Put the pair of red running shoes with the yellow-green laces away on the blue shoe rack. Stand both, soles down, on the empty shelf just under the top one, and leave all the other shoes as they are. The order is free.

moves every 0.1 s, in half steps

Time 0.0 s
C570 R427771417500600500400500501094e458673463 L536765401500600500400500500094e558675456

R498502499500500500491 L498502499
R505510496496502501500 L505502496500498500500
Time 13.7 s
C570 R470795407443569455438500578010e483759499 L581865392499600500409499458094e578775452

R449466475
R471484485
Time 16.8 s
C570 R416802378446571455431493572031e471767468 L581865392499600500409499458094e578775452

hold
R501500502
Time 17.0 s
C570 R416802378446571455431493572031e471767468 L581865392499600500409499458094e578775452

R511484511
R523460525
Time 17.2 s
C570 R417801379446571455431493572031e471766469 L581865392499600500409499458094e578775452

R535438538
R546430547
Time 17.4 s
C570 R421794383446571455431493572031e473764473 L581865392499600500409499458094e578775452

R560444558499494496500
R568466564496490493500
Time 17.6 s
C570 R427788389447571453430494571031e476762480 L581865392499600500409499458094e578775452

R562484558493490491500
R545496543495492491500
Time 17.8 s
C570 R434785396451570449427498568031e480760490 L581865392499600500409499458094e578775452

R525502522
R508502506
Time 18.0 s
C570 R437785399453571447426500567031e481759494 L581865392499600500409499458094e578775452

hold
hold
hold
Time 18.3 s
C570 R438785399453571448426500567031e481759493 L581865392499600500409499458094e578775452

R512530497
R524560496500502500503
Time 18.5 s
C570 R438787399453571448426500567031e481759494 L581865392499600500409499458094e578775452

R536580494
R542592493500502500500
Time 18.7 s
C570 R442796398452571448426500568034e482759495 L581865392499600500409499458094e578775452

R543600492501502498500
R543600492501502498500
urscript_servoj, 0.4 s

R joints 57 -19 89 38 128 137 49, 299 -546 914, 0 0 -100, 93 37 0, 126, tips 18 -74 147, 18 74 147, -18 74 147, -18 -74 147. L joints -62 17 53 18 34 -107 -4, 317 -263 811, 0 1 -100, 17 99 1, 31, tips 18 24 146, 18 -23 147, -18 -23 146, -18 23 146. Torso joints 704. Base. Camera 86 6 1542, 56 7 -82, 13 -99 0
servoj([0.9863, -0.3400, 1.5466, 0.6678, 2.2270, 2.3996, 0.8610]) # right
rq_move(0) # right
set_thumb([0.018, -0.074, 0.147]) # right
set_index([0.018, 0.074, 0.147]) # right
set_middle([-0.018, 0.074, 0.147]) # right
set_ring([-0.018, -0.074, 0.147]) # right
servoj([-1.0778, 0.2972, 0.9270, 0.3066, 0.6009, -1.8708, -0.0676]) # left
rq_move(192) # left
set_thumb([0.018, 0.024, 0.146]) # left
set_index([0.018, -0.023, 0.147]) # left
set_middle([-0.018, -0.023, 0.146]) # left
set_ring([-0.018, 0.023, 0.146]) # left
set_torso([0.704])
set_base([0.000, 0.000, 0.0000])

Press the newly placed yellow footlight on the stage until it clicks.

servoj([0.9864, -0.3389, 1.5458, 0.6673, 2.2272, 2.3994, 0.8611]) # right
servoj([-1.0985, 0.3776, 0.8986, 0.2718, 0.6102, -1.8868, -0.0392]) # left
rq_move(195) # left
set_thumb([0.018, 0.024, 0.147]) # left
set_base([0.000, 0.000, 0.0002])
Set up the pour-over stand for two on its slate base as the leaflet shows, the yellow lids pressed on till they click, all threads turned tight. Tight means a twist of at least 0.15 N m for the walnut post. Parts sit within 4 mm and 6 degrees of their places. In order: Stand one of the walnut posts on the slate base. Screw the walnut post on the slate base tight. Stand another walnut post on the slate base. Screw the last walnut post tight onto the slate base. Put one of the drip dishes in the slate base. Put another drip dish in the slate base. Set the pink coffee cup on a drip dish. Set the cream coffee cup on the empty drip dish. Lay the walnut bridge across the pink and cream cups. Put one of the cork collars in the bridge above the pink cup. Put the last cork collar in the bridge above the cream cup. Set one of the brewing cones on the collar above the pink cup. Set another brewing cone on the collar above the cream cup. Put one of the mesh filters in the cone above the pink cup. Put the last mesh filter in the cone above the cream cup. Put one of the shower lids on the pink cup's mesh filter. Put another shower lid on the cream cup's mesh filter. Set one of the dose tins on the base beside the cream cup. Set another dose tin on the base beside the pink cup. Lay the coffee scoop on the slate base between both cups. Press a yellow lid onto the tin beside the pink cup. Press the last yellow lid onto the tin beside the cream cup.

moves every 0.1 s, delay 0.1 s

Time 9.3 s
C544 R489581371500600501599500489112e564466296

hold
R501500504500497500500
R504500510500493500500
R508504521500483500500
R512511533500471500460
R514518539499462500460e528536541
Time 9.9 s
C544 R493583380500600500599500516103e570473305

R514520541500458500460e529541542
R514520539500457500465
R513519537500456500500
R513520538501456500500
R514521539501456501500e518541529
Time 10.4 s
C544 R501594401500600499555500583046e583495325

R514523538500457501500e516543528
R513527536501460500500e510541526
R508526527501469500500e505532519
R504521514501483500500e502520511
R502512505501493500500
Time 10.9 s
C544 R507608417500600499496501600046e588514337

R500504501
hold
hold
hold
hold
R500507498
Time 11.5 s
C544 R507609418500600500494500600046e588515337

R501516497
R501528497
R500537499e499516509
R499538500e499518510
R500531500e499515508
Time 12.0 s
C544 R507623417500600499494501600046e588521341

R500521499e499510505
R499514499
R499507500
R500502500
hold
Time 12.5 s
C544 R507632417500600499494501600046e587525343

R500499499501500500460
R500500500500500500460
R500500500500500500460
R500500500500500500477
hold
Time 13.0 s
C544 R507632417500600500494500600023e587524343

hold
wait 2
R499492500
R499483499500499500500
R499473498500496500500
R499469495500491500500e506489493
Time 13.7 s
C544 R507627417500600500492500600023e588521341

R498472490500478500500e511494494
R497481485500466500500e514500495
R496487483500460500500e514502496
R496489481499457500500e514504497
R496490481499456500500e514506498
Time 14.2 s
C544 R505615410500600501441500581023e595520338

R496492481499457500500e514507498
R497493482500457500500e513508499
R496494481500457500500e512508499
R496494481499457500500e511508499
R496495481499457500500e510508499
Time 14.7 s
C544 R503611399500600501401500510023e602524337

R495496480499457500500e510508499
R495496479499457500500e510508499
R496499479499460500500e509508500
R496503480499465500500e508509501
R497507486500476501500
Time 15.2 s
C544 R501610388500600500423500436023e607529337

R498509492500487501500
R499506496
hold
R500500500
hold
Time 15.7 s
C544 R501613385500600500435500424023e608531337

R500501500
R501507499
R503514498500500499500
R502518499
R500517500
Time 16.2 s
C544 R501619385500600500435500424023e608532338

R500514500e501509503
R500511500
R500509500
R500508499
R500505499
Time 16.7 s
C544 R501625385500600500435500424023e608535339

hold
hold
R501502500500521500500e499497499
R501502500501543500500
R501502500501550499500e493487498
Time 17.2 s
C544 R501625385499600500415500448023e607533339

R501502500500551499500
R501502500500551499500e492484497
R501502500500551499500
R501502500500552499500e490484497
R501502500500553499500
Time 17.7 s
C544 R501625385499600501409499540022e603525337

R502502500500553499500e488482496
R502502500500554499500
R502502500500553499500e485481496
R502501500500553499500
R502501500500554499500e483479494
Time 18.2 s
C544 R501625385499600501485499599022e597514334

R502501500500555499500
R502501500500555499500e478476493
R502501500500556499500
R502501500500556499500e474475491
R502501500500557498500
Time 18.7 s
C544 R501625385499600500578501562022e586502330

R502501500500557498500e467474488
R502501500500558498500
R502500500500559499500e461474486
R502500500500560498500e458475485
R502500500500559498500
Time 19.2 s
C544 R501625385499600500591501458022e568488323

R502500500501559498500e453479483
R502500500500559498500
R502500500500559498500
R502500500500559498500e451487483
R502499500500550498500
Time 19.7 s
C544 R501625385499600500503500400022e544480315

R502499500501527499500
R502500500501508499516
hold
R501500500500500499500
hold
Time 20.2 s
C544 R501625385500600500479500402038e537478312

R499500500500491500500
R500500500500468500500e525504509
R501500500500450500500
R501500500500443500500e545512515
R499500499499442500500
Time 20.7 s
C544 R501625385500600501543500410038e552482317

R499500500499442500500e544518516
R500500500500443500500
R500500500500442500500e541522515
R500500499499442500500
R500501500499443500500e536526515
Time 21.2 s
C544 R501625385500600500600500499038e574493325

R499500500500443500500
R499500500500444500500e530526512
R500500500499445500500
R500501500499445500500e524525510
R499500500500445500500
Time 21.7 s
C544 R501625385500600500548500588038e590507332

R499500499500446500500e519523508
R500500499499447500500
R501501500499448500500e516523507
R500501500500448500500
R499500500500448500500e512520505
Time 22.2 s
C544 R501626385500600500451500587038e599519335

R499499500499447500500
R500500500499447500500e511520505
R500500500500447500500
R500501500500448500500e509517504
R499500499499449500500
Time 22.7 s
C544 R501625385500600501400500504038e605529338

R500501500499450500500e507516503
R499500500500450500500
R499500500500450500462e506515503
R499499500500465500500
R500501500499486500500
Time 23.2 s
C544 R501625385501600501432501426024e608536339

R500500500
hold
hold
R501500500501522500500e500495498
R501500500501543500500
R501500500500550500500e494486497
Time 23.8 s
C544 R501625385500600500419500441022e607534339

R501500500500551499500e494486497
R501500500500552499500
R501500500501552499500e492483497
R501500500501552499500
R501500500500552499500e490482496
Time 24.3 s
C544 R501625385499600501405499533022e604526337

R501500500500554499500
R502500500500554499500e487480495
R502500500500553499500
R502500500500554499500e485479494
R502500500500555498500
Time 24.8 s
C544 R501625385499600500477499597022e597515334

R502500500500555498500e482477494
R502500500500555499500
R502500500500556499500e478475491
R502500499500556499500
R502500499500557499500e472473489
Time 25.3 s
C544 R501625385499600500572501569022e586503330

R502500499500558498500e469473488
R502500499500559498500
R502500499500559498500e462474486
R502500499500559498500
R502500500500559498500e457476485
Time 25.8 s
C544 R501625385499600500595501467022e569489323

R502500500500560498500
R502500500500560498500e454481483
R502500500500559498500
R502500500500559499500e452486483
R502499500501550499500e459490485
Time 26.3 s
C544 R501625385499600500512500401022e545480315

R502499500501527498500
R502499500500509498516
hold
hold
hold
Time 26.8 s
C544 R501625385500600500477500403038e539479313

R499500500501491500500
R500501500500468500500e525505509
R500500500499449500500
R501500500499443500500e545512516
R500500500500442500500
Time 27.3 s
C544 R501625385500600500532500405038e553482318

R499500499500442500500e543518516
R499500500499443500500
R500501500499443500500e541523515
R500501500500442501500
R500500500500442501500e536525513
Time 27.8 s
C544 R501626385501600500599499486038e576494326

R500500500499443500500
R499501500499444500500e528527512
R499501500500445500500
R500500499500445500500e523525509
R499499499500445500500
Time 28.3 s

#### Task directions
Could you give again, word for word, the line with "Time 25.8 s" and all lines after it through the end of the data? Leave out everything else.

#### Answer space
Time 25.8 s
C544 R501625385499600500595501467022e569489323

R502500500500560498500
R502500500500560498500e454481483
R502500500500559498500
R502500500500559499500e452486483
R502499500501550499500e459490485
Time 26.3 s
C544 R501625385499600500512500401022e545480315

R502499500501527498500
R502499500500509498516
hold
hold
hold
Time 26.8 s
C544 R501625385500600500477500403038e539479313

R499500500501491500500
R500501500500468500500e525505509
R500500500499449500500
R501500500499443500500e545512516
R500500500500442500500
Time 27.3 s
C544 R501625385500600500532500405038e553482318

R499500499500442500500e543518516
R499500500499443500500
R500501500499443500500e541523515
R500501500500442501500
R500500500500442501500e536525513
Time 27.8 s
C544 R501626385501600500599499486038e576494326

R500500500499443500500
R499501500499444500500e528527512
R499501500500445500500
R500500499500445500500e523525509
R499499499500445500500
Time 28.3 s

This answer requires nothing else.